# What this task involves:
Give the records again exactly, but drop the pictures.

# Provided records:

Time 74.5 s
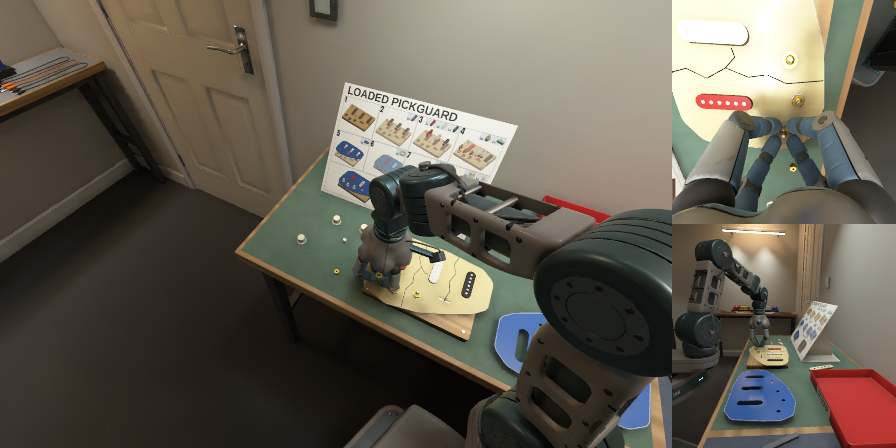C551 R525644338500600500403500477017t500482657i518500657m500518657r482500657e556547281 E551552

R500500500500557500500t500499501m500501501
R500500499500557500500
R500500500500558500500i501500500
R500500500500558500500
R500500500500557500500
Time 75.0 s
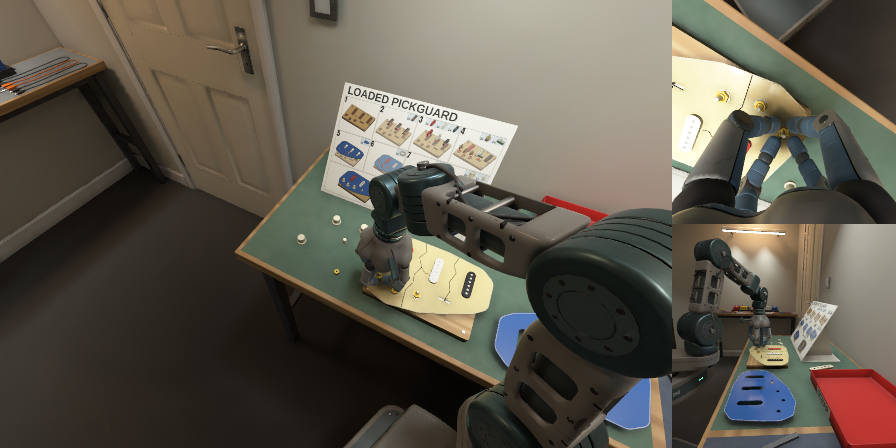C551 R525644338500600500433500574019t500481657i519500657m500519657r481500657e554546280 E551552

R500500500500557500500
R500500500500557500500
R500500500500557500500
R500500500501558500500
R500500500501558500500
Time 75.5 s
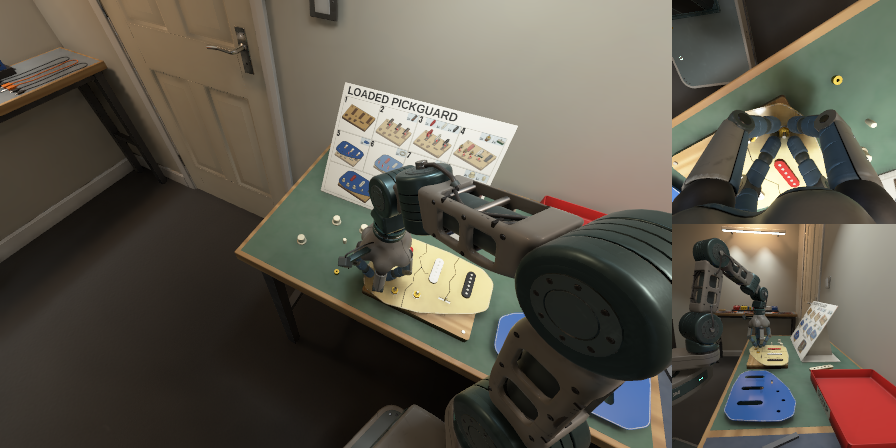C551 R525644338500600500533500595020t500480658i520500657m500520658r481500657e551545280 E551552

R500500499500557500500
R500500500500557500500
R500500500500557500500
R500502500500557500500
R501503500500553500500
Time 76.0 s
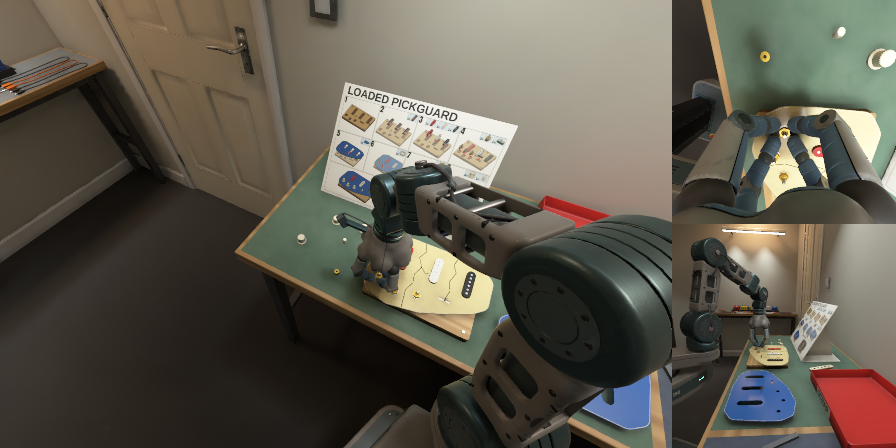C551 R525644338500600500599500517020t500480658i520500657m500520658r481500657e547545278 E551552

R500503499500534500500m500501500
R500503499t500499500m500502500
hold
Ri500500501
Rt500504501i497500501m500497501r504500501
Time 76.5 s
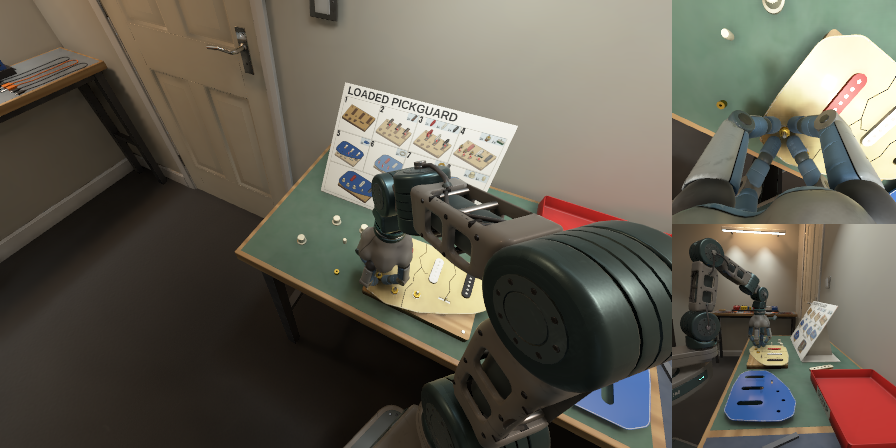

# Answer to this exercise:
Time 74.5 s
C551 R525644338500600500403500477017t500482657i518500657m500518657r482500657e556547281 E551552

R500500500500557500500t500499501m500501501
R500500499500557500500
R500500500500558500500i501500500
R500500500500558500500
R500500500500557500500
Time 75.0 s
C551 R525644338500600500433500574019t500481657i519500657m500519657r481500657e554546280 E551552

R500500500500557500500
R500500500500557500500
R500500500500557500500
R500500500501558500500
R500500500501558500500
Time 75.5 s
C551 R525644338500600500533500595020t500480658i520500657m500520658r481500657e551545280 E551552

R500500499500557500500
R500500500500557500500
R500500500500557500500
R500502500500557500500
R501503500500553500500
Time 76.0 s
C551 R525644338500600500599500517020t500480658i520500657m500520658r481500657e547545278 E551552

R500503499500534500500m500501500
R500503499t500499500m500502500
hold
Ri500500501
Rt500504501i497500501m500497501r504500501
Time 76.5 s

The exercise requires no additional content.